Philippe Artières est historien, directeur de recherches au CNRS. Il est l'auteur de nombreux ouvrages, parmi lesquels Le Livre des vies coupables (Albin Michel, 2000), Vidal, le tueur de femmes, avec Dominique Kalifa (Perrin, 2001), et à La Découverte, Clinique de l'écriture (poche, 2013), La Police de l'écriture (2013) et 68, une histoire collective, avec Michelle Zancarini-Fournel (réédition 2018).

Extraits presse

Tout ce qui s'écrit intéresse Philippe Artières. Dans Clinique de l'écriture, son premier livre publié en 1998 (réédité au même office en "Découverte poche", 264 p., 11 euros), il expliquait comment la médecine avait cherché à discerner le pathologique dans les mots et dans leurs graphies. L'historien, directeur de recherche au CNRS, sonde en effet depuis longtemps l'espace urbain pour voir comment les mots apparaissent sur les banderoles, les murs ou même la peau sous forme de tatouages. La police de l'écriture dont il est ici question apparaît au tournant des XIX° et XX° siècles. Au moment de la vague des attentats anarchistes, on trouve des messages anonymes comme celui-ci: "Voici l'échantillon de la poudre qui vous transformera en chair à saucisse pour notre triomphe. Un ami de Ravachol." Sur les palissades, des inscriptions à la craie comme "Du pain ou du plomb" sont vite effacé par les gardiens de la paix. La police porte ainsi un nouveau regard sur ces mots de contestation. La surveillance ne suffit plus.
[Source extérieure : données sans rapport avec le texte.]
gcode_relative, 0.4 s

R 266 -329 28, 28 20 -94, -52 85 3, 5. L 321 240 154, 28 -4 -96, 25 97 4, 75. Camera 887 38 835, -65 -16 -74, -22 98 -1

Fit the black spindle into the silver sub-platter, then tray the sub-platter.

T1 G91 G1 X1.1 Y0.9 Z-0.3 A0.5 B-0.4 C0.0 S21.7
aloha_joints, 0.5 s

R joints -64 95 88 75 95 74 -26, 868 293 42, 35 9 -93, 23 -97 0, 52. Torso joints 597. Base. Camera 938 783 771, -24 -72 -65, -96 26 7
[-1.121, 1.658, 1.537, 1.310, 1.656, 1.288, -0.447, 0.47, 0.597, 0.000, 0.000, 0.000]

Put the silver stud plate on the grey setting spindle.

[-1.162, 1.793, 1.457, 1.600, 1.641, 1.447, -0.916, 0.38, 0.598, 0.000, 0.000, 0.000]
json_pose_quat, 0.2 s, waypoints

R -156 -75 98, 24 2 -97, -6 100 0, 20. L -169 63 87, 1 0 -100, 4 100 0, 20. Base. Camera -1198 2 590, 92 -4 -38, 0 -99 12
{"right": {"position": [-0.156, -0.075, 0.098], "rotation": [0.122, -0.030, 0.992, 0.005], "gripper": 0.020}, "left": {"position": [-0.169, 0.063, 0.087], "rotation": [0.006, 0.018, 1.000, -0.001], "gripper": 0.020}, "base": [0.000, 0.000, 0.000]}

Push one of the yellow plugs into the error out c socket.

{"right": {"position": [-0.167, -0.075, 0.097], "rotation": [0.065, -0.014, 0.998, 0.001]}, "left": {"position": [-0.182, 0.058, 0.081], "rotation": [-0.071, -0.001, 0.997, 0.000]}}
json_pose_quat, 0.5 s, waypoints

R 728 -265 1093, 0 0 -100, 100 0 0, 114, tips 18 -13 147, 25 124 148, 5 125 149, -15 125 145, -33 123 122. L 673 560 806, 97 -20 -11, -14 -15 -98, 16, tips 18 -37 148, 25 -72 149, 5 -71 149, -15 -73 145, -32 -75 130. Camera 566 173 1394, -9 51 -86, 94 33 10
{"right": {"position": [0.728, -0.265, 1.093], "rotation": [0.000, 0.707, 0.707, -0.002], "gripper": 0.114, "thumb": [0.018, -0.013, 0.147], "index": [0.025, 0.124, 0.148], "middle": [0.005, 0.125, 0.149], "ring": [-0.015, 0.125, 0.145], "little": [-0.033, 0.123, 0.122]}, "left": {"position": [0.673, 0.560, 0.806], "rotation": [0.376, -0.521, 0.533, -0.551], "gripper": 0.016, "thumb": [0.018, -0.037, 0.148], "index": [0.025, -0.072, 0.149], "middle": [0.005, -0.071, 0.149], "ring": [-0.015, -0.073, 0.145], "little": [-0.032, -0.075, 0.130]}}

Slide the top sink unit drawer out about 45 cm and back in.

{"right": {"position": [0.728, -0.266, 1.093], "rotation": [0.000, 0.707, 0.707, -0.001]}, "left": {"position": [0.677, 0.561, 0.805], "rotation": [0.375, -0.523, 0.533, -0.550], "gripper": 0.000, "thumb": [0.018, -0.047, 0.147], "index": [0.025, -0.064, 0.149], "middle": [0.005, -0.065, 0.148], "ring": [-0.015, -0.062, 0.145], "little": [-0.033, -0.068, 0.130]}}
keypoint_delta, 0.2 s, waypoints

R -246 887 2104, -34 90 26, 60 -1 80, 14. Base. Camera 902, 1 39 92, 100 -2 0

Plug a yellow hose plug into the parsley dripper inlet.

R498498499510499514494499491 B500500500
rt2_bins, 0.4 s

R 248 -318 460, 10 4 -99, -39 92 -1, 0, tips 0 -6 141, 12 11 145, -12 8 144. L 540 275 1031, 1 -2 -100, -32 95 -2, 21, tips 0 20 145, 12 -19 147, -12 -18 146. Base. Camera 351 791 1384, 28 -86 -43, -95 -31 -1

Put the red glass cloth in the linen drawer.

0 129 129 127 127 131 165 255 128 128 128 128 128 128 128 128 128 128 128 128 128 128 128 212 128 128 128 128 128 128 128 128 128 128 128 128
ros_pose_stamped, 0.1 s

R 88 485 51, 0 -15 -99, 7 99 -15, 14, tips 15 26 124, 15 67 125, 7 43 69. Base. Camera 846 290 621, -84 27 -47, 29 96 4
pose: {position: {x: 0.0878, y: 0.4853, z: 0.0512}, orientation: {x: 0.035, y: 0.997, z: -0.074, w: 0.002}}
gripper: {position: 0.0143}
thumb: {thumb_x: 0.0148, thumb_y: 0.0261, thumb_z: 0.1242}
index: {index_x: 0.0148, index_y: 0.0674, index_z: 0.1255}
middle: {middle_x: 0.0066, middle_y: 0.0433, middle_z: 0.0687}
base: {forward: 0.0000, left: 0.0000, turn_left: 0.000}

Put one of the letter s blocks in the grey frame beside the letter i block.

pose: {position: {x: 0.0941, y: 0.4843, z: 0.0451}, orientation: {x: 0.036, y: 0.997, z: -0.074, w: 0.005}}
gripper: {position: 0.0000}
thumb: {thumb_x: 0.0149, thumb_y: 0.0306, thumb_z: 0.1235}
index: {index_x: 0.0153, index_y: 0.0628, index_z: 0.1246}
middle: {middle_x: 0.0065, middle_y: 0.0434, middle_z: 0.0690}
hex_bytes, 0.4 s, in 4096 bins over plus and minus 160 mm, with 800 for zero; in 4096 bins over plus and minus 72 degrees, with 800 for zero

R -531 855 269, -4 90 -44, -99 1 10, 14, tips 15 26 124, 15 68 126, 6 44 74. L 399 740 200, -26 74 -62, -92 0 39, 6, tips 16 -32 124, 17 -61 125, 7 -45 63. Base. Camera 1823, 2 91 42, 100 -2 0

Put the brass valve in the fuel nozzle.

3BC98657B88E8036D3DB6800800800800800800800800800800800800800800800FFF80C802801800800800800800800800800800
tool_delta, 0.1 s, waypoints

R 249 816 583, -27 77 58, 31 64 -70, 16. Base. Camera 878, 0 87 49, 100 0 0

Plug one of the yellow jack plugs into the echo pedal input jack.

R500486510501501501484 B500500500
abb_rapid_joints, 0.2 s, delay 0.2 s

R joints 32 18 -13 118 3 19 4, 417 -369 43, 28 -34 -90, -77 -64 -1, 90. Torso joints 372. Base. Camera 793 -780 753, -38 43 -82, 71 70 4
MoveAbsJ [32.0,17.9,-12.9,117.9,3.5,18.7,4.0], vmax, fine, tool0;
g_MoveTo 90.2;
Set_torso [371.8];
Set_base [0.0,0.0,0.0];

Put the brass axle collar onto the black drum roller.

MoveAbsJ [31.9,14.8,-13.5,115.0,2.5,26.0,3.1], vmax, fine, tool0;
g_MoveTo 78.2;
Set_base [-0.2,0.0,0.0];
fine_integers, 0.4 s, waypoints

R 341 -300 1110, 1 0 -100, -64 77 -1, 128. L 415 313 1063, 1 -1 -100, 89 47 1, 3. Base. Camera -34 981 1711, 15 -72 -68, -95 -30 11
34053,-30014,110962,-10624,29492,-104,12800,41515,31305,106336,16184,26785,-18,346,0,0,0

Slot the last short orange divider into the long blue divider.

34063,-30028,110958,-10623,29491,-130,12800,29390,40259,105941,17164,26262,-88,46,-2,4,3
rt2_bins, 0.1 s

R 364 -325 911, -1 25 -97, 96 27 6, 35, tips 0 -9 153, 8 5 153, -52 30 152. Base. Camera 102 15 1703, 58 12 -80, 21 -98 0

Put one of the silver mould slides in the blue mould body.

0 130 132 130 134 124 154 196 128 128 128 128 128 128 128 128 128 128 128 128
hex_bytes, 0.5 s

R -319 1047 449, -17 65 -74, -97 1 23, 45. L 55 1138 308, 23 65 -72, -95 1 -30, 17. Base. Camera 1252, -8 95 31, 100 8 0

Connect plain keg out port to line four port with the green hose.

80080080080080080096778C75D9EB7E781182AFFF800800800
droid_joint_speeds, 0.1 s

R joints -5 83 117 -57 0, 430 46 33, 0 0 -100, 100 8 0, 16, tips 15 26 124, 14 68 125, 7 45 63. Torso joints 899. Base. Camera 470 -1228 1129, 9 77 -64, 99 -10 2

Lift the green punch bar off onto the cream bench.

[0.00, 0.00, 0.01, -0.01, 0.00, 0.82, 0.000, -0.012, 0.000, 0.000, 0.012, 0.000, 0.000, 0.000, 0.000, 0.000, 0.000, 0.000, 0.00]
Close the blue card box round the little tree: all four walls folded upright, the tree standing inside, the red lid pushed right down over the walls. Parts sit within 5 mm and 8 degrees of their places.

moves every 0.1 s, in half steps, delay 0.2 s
Il lui faut aussi surveiller cette délinquance verbale dans la ville. Pour cela, elle en vient à étudier scientifiquement ces écritures anonymes dont la puissance subversive n'échappe pas à l'Etat. Philippe Artières nous conduit de Paris à Lyon, dans le laboratoire d'Edmond Locard, l'un des piliers de la police scientifique de l'entre-deux-guerres, qui avait pris pour modèle Sherlock Holmes. L'homme était une sommité de la police de l'écriture, un expert de la lettre anonyme, et un jeune romancier qui l'admirait particulièrement lui adressait volontiers ses ouvrages dans les années 1940. "J'ai le plaisir de soumettre une fois de plus à votre indulgence critique un petit dernier, en m'excusant peut être pour le pessimisme qu'il contient." Il s'appelait Frédéric Dard... Dans le sillage d'un Michel Foucault, voici donc un travail savant et savoureux qui se distingue par son originalité. Il y a toujours quelque chose d'excitant dans l'approche de Philippe Artières, qui tient en grande partie à sa façon d'observer nos sociétés modernes et à traquer le sens derrière les signes.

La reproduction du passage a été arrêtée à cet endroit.